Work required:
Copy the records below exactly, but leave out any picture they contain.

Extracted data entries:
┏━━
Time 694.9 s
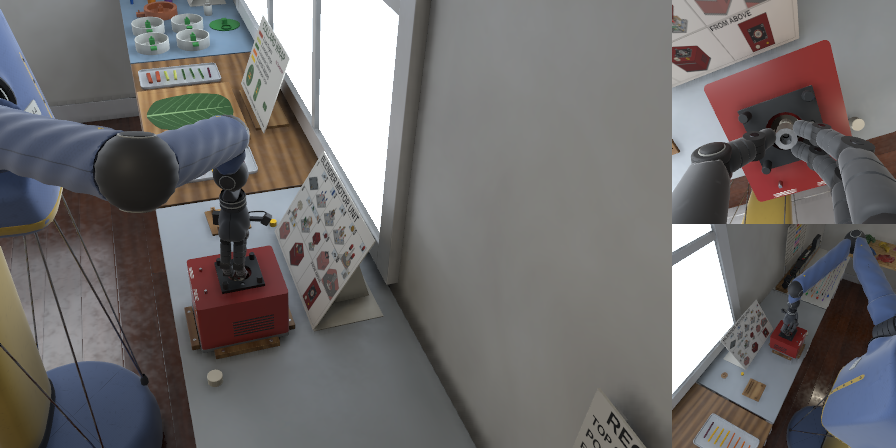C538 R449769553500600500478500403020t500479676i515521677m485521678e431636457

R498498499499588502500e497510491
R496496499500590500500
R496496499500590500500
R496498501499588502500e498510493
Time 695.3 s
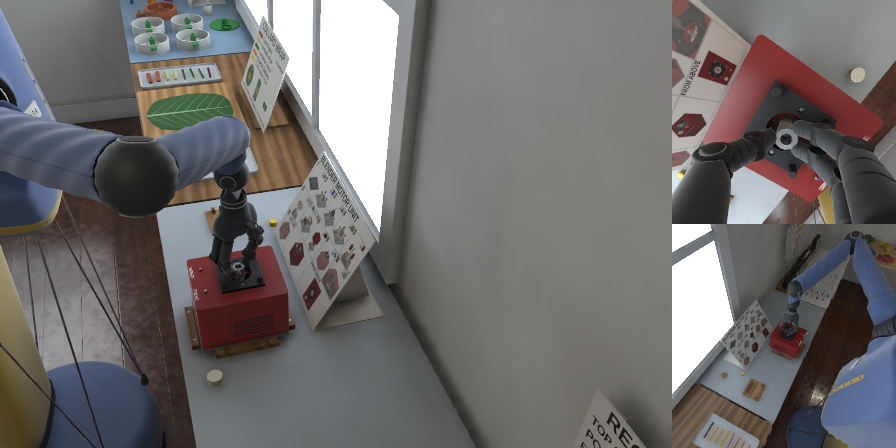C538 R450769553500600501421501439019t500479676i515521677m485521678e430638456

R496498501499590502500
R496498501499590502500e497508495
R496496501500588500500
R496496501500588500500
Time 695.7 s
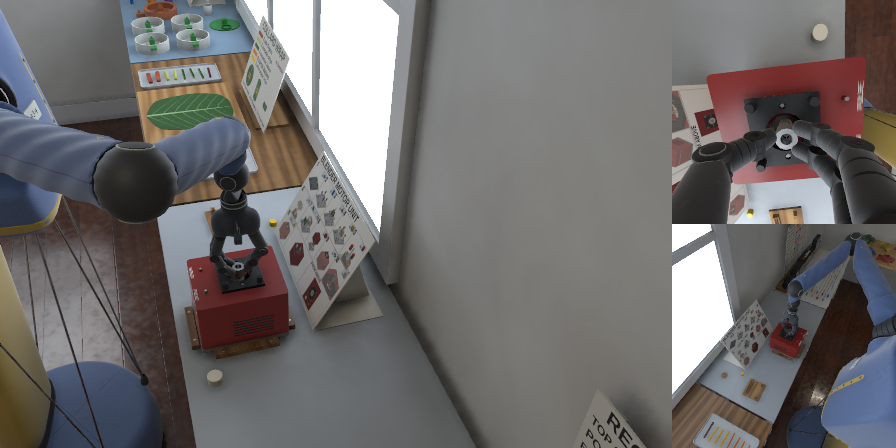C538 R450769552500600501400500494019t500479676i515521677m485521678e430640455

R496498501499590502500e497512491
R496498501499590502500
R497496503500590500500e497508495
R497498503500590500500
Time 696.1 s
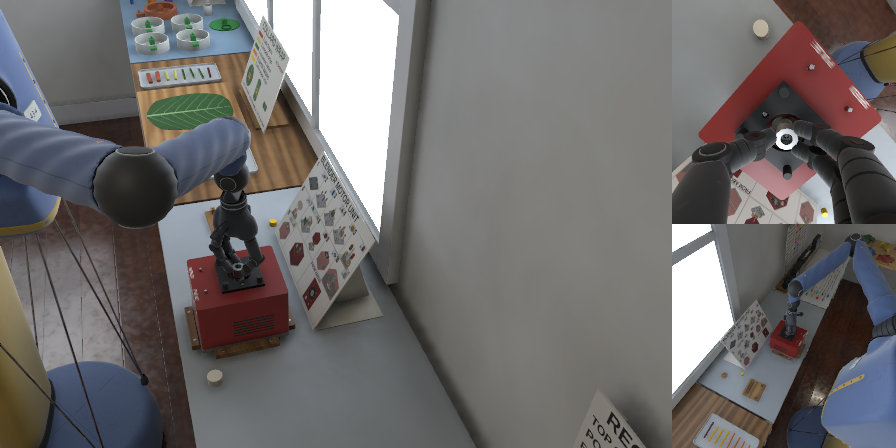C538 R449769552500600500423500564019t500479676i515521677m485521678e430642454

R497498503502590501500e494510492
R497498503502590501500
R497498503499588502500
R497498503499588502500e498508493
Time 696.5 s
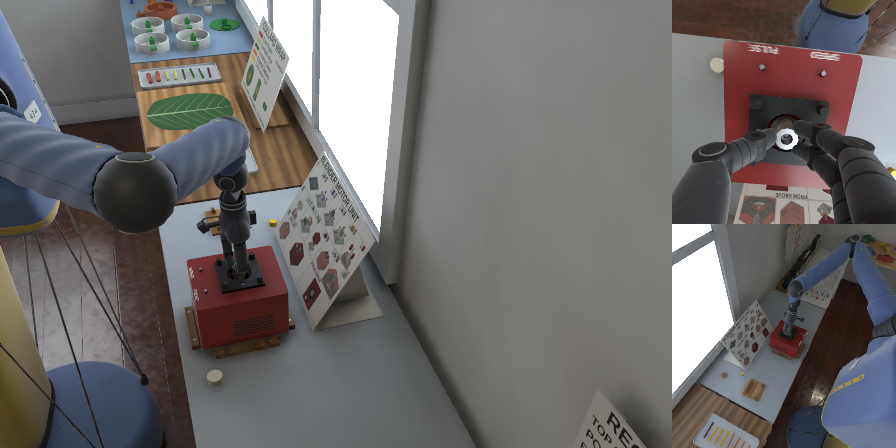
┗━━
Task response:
Time 694.9 s
C538 R449769553500600500478500403020t500479676i515521677m485521678e431636457

R498498499499588502500e497510491
R496496499500590500500
R496496499500590500500
R496498501499588502500e498510493
Time 695.3 s
C538 R450769553500600501421501439019t500479676i515521677m485521678e430638456

R496498501499590502500
R496498501499590502500e497508495
R496496501500588500500
R496496501500588500500
Time 695.7 s
C538 R450769552500600501400500494019t500479676i515521677m485521678e430640455

R496498501499590502500e497512491
R496498501499590502500
R497496503500590500500e497508495
R497498503500590500500
Time 696.1 s
C538 R449769552500600500423500564019t500479676i515521677m485521678e430642454

R497498503502590501500e494510492
R497498503502590501500
R497498503499588502500
R497498503499588502500e498508493
Time 696.5 s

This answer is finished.